Klausner Lumber One LLC Sues an Austrian Company for $2M in Alleged “Fraudulent Transfers”
May 4, 2021, District of Delaware – Last week, Debtor-Plaintiff, Klausner Lumber One LLC (“KL1”) initiated a complaint against Defendant, Scharpenack GmbH (“Defendant” or “Scharpenack”) for the avoidance of certain transfers allegedly “made by the Debtor to the Defendant within 2 years before the date of the filing of the bankruptcy petition”. Plaintiff also seeks to avoid certain obligations to Scharpenack that KL1 allegedly assumed before the filing of KL1’s bankruptcy case. Additionally, KL1 “objects to the amended proof of claim filed by Scharpenack” against KL1 [Claim No. 126] (the “Claim”).

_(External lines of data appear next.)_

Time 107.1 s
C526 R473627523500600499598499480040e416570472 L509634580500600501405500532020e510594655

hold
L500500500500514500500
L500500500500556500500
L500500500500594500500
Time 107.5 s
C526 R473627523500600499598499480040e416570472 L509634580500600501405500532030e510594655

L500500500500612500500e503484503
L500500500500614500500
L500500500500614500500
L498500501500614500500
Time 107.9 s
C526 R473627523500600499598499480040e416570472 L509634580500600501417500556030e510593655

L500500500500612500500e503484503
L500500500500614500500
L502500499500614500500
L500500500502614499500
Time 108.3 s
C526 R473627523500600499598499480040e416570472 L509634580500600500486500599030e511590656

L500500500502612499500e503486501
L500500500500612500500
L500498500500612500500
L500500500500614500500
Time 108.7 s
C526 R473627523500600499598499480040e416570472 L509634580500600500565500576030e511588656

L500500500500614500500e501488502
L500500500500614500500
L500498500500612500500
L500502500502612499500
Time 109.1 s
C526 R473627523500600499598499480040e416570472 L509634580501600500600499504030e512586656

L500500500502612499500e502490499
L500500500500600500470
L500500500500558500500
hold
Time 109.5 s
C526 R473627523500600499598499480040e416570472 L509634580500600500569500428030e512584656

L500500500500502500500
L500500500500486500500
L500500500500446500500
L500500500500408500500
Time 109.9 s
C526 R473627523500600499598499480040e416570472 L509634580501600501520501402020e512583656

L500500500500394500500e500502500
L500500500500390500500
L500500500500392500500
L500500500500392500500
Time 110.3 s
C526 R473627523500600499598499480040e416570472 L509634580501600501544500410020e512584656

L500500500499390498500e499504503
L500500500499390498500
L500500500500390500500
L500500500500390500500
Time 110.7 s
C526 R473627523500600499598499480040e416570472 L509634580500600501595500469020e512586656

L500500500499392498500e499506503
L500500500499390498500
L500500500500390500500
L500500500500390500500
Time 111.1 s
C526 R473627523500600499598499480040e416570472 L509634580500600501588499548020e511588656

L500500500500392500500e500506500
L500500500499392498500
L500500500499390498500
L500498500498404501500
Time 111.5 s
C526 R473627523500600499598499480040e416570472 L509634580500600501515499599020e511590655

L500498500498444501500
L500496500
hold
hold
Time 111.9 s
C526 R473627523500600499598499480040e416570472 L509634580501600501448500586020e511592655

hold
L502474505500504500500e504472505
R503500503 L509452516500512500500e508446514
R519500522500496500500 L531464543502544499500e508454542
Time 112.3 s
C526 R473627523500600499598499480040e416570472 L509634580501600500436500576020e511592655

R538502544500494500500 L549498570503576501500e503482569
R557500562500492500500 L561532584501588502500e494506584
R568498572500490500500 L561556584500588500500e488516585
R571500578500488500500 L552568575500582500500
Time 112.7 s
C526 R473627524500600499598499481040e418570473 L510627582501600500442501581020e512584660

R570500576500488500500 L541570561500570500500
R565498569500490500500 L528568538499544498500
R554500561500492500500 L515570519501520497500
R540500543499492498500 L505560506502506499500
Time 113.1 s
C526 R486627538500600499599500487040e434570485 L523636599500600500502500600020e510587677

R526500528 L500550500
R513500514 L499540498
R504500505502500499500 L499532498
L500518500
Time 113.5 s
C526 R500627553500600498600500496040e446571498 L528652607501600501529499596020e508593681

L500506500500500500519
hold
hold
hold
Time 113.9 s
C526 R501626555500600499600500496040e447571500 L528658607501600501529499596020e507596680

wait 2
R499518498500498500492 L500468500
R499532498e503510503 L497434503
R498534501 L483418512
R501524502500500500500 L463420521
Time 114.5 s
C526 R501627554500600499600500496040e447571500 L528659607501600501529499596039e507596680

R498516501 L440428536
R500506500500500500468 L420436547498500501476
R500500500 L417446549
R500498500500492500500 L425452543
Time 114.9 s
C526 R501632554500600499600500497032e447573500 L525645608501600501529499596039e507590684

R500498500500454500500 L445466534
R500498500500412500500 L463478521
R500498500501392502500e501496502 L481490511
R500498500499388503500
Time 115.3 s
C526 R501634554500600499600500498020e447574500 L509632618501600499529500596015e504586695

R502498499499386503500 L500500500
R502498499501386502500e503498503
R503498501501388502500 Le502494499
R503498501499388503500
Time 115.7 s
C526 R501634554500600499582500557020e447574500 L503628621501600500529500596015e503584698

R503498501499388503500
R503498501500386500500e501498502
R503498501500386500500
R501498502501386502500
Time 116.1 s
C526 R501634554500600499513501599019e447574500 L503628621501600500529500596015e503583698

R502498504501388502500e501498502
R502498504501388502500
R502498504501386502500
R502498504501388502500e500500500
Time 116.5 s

Defendant Scharpenack GmbH, an Austrian company, is a financial advisor that KL1 allegedly retained long before it commenced the bankruptcy case. As alleged in the complaint, Scharpenack entered into a consulting contract with an indirect parent of KL1, Klausner Nordamerika Beteiligungs GmbH (“Nordamerika”). The contract allegedly required Scharpenack to “support the management of clients in the initial balance sheet consolidation of three operationally active U.S.-based companies along with other related entities”. Subsequently, Scharpenack entered into an amendment of the contract. The amendment differed from the contract in that it was allegedly “executed by not only Nordamerika but also by KL1, Klausner Lumber Two LLC (“KL2”), and by Klausner Holding USA, Inc.” The amendment also “authorized a success fee of $2,000,000 to Scharpenack”.
Plaintiff alleges that the Scharpenack amendment was an “obligation incurred by KL1 during the two years before the petition date”. Further, Plaintiff argues that based on KL1’s schedules and the statement of financial affairs, the value received in exchange for KL1’s assets as compared to the liabilities existing against those assets at the time of Scharpenack amendment was allegedly “not reasonably equivalent”. KL1’s liabilities exceeded the value of its assets and hence it “received less than reasonably equivalent” in exchange for the obligations imposed on KL1 in the Scharpenack amendment. Thus, the complaint contends that the amendment is “avoidable under section 548(a)(1)(b)” of the Bankruptcy Code. Plaintiff also “objects to the claim”, alleging that claim is “unenforceable because KLI was not a party to the contract”. Adding further, Plaintiff argues that the claim is “unenforceable against KL1 because the Scharpenack amendment was allegedly not supported by any consideration” and the success fee is liable to be avoided under Section 548 of the Bankruptcy Code.
Accordingly, Plaintiff requests the Court to “avoid the Scharpenack amendment”, “disallow the claim in its entirety” and “enter judgment in favor of KL1” for all costs expended and incurred in connection with the case.
The case is In re Klausner Lumber One, LLC in the United States Bankruptcy Court for the District of Delaware, Case No. – 21-50430-KBO.